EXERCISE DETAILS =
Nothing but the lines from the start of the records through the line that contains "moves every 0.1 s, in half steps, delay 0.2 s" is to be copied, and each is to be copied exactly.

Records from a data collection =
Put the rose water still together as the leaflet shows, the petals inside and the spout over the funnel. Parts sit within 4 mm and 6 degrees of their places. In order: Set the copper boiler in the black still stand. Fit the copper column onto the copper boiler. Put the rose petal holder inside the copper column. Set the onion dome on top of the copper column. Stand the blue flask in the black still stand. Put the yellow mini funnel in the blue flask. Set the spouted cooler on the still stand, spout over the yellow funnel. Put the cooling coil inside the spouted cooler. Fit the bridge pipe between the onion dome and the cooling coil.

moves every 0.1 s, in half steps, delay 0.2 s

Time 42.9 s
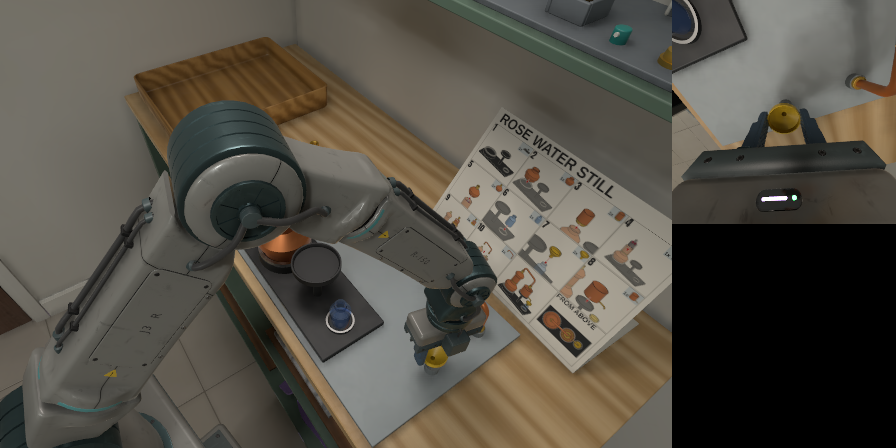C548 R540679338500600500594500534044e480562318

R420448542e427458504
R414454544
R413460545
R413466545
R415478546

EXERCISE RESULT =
Put the rose water still together as the leaflet shows, the petals inside and the spout over the funnel. Parts sit within 4 mm and 6 degrees of their places. In order: Set the copper boiler in the black still stand. Fit the copper column onto the copper boiler. Put the rose petal holder inside the copper column. Set the onion dome on top of the copper column. Stand the blue flask in the black still stand. Put the yellow mini funnel in the blue flask. Set the spouted cooler on the still stand, spout over the yellow funnel. Put the cooling coil inside the spouted cooler. Fit the bridge pipe between the onion dome and the cooling coil.

moves every 0.1 s, in half steps, delay 0.2 s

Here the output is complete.